Myopia (Nearsightedness)
Myopia, or nearsightedness, is a condition of the eye in which images are formed in front of the retina, resulting in a blurred image. This occurs when the eye is relatively too long or the refractive powers of the cornea and lens of the eye are relatively too strong.
Myopia usually begins in childhood, and progressively worsens until adulthood is achieved, usually about 18 to 21 years of age.
Presbyopia (Age Related Farsightedness)
All people will experience difficulty reading, usually beginning in their 40s. There is a lens in the eye, which “accommodates” light so that we can see at near distances. With Presbyopia, light from a near object enters the eye, the cornea refracts the light and the lens changes shape to accommodate for the decreased focal length of a near object.
This is exactly the same process that occurs when focusing your camera on a near object. Unfortunately this lens within the eye, as it ages, loses its ability to focus for us and we need reading glasses or bifocals.
Presbyopia can be dealt with in a number of ways and now can be corrected through a laser vision procedure called CK, so please contact our staff to better understand your options and if this is something that you think you are experiencing.
Call Us for your FREE Consultation
(757) 428-1005 or APPOINTMENTS
PRK
Photorefractive Keratectomy (PRK) is a procedure in which the surface of the cornea is reshaped by an ophthalmologist using an Excimer laser. PRK may be used to treat myopia (nearsightedness), hyperopia (farsightedness), or astigmatism. PRK does not involve creation of a corneal flap utilizing the microkeratome, and therefore, the protective superficial layers of the cornea must heal post-operatively. This generally means that patients who undergo PRK will require significantly more time than LASIK patients to achieve their best vision, but avoid more possible complications due to the elimination of the flap creation.
Retina
The retina is a thin layer of neural cells that lines the back of the eyeball. It is comparable to the film in a camera.
RK (Radial Keratotomy)
Radial Keratotomy (RK) is a refractive procedure for myopia (nearsightedness) that has enjoyed tremendous success, but has largely been supplanted in recent years by PRK, LASIK, and now SUPRALASE. RK was performed on approximately a million Americans over a ten-year period beginning in the early 1980's.
SUPRALASE
Supralase is a surface ablation procedure that combines an unique mathmatical formula that helps customize the procedure with a very precise pharmacological regimen to secure its pristine outcomes to treat myopia and astigmatism.

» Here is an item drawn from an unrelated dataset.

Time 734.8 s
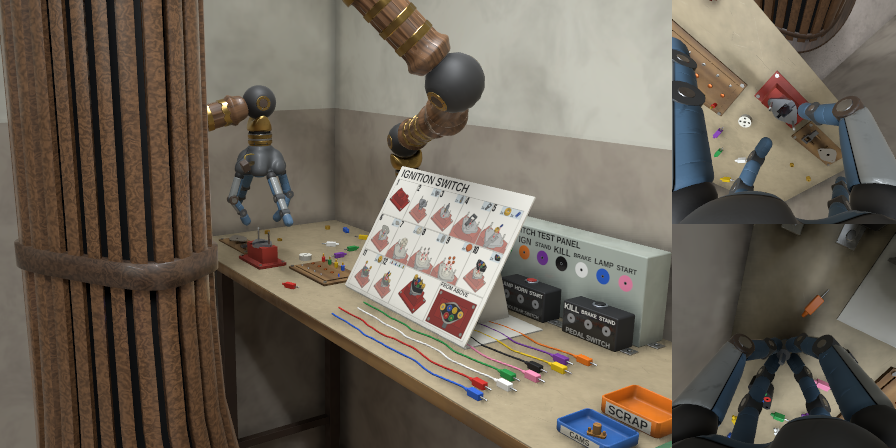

Supralase uses a technologically advanced excimer laser that produces a cool laser beam to gently reshape the corneal surface in a precisely prescribed, individually customized treatment. The average treatment depth equals about one third the thickness of a human hair. The treatment which takes about 45 seconds, has been described as "watching a light show". The healing process takes about 36 hours, and most people are able to return to work Monday following a Friday procedure.